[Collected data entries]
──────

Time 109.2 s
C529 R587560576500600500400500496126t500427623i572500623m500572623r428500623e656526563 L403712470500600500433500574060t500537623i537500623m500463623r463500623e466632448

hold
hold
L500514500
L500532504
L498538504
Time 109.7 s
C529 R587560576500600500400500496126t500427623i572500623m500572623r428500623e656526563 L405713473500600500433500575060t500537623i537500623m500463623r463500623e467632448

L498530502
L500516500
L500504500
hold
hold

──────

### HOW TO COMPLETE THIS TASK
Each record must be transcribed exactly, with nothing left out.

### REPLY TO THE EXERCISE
Time 109.2 s
C529 R587560576500600500400500496126t500427623i572500623m500572623r428500623e656526563 L403712470500600500433500574060t500537623i537500623m500463623r463500623e466632448

hold
hold
L500514500
L500532504
L498538504
Time 109.7 s
C529 R587560576500600500400500496126t500427623i572500623m500572623r428500623e656526563 L405713473500600500433500575060t500537623i537500623m500463623r463500623e467632448

L498530502
L500516500
L500504500
hold
hold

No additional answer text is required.